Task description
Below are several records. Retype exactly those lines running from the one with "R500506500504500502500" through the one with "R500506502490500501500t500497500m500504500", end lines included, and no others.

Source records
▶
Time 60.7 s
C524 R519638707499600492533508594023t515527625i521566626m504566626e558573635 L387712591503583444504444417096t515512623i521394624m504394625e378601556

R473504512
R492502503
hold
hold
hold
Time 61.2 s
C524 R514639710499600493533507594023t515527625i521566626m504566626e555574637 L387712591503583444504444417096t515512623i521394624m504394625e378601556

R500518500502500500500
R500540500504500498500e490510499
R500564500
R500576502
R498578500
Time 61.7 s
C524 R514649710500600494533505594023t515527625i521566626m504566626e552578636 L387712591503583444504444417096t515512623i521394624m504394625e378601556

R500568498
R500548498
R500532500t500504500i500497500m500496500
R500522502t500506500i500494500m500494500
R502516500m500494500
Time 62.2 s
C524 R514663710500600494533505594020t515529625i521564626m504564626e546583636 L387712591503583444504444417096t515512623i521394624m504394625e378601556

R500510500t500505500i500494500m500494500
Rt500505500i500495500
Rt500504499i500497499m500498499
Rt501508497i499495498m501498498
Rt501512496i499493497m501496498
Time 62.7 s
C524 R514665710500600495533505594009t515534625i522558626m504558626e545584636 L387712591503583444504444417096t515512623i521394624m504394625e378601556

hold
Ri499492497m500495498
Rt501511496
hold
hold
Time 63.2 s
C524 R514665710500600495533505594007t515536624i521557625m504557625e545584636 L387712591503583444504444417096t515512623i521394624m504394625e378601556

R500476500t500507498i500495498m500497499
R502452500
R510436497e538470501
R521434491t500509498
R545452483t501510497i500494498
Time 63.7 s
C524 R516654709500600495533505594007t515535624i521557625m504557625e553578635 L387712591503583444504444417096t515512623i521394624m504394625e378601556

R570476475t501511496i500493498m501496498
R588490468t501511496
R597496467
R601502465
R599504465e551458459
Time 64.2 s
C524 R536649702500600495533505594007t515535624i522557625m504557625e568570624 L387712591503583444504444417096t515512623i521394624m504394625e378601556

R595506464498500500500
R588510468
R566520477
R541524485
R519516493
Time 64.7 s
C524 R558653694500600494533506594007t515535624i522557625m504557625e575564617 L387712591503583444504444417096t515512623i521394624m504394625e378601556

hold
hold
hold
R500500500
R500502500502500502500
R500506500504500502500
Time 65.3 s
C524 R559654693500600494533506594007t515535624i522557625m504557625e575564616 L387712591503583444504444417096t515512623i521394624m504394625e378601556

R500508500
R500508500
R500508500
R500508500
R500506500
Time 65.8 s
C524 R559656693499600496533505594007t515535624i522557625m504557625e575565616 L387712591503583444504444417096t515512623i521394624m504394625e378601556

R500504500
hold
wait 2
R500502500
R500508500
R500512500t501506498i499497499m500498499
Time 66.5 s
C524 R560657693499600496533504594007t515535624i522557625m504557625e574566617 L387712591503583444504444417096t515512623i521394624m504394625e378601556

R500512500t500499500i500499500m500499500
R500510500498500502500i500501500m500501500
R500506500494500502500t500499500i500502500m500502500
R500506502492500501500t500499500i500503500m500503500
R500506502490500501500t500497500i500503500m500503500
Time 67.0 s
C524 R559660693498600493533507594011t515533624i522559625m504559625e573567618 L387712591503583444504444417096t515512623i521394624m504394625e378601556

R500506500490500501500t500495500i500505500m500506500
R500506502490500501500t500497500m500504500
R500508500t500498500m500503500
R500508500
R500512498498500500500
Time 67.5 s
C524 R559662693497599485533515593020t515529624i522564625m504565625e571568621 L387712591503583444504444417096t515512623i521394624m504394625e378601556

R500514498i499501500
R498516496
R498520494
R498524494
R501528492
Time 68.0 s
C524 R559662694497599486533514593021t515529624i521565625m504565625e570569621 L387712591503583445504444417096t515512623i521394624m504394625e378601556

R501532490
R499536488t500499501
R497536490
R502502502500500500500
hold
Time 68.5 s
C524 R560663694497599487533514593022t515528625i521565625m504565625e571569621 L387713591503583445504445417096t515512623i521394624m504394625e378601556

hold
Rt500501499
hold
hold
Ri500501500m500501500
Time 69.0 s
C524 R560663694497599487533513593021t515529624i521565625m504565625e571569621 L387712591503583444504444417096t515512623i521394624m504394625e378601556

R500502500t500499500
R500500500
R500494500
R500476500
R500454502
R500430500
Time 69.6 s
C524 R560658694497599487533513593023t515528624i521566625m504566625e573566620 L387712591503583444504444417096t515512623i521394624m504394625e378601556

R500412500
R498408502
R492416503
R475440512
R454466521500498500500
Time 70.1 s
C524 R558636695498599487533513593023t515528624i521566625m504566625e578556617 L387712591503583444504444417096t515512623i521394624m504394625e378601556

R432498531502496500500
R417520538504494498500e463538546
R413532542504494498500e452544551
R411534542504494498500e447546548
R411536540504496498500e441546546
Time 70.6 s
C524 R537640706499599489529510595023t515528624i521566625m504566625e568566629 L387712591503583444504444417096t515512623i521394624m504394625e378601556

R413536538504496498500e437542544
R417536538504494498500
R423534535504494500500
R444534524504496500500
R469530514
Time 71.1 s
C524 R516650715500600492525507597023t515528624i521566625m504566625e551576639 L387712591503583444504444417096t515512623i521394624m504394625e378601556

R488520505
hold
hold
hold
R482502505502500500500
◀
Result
R500506500504500502500
Time 65.3 s
C524 R559654693500600494533506594007t515535624i522557625m504557625e575564616 L387712591503583444504444417096t515512623i521394624m504394625e378601556

R500508500
R500508500
R500508500
R500508500
R500506500
Time 65.8 s
C524 R559656693499600496533505594007t515535624i522557625m504557625e575565616 L387712591503583444504444417096t515512623i521394624m504394625e378601556

R500504500
hold
wait 2
R500502500
R500508500
R500512500t501506498i499497499m500498499
Time 66.5 s
C524 R560657693499600496533504594007t515535624i522557625m504557625e574566617 L387712591503583444504444417096t515512623i521394624m504394625e378601556

R500512500t500499500i500499500m500499500
R500510500498500502500i500501500m500501500
R500506500494500502500t500499500i500502500m500502500
R500506502492500501500t500499500i500503500m500503500
R500506502490500501500t500497500i500503500m500503500
Time 67.0 s
C524 R559660693498600493533507594011t515533624i522559625m504559625e573567618 L387712591503583444504444417096t515512623i521394624m504394625e378601556

R500506500490500501500t500495500i500505500m500506500
R500506502490500501500t500497500m500504500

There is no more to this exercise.